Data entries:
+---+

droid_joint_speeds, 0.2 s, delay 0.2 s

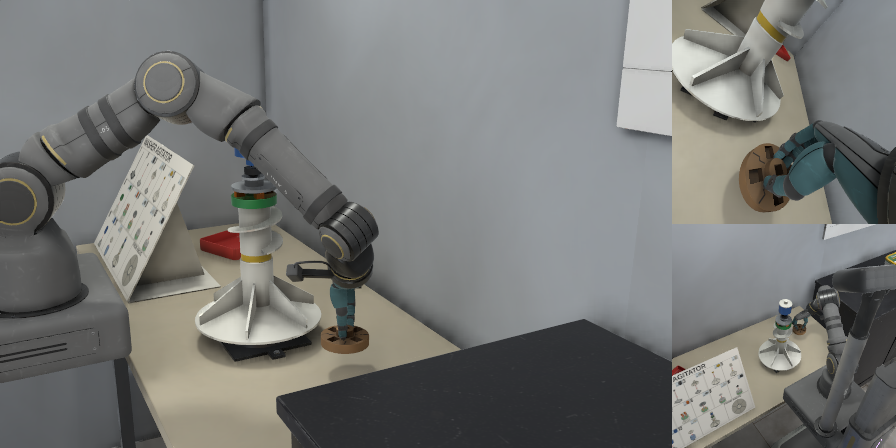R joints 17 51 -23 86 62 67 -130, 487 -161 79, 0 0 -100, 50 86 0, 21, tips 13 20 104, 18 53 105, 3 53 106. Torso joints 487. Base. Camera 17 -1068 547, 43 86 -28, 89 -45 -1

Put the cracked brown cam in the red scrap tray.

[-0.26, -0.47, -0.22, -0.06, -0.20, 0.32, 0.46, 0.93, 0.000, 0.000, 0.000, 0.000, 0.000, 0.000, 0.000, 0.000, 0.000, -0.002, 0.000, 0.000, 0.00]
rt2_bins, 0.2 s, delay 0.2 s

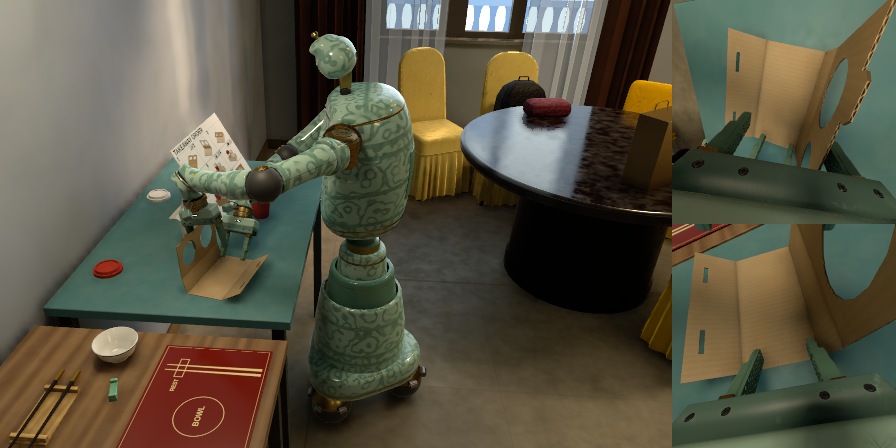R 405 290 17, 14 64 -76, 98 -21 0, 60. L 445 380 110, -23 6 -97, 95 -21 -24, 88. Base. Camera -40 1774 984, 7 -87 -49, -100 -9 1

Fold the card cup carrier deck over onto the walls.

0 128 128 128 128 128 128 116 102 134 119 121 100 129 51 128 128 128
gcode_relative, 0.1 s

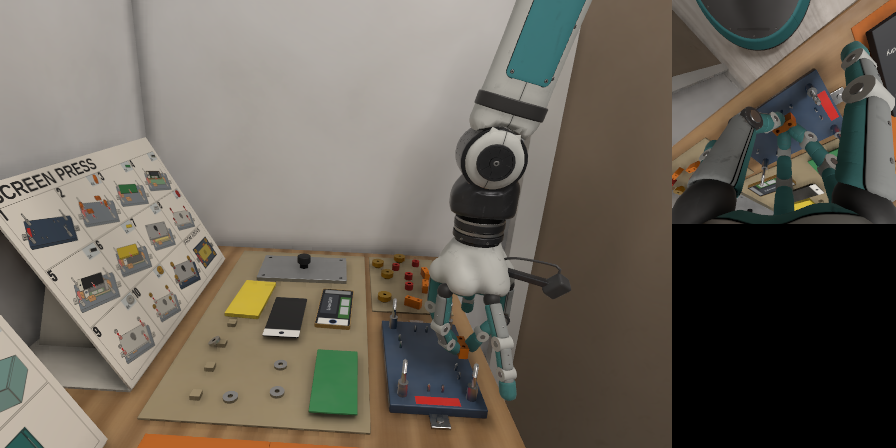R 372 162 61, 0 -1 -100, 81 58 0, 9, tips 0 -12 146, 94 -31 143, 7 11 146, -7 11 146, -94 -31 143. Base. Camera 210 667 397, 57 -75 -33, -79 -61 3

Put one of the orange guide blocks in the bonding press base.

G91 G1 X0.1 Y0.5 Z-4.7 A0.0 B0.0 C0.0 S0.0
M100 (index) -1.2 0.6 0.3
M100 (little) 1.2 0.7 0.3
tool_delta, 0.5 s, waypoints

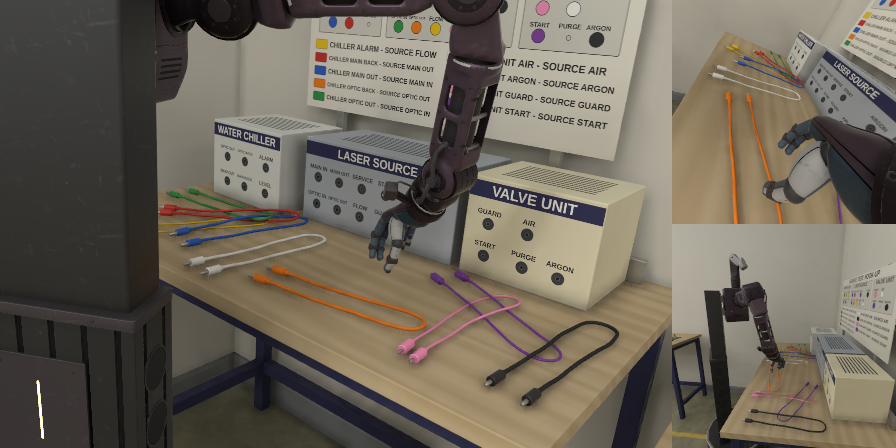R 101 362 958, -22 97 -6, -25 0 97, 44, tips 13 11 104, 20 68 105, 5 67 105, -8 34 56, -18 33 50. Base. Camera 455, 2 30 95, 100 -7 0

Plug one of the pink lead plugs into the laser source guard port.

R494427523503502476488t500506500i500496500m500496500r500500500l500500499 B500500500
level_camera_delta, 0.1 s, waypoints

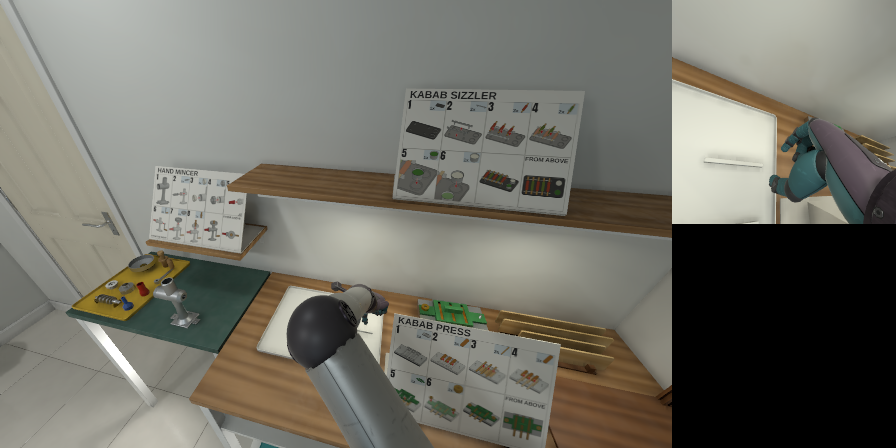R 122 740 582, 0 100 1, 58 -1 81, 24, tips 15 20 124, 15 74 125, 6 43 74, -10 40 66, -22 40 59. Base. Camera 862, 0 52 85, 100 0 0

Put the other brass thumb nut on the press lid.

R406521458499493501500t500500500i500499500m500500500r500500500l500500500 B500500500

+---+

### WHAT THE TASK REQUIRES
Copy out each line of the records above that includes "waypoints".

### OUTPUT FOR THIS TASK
tool_delta, 0.5 s, waypoints
level_camera_delta, 0.1 s, waypoints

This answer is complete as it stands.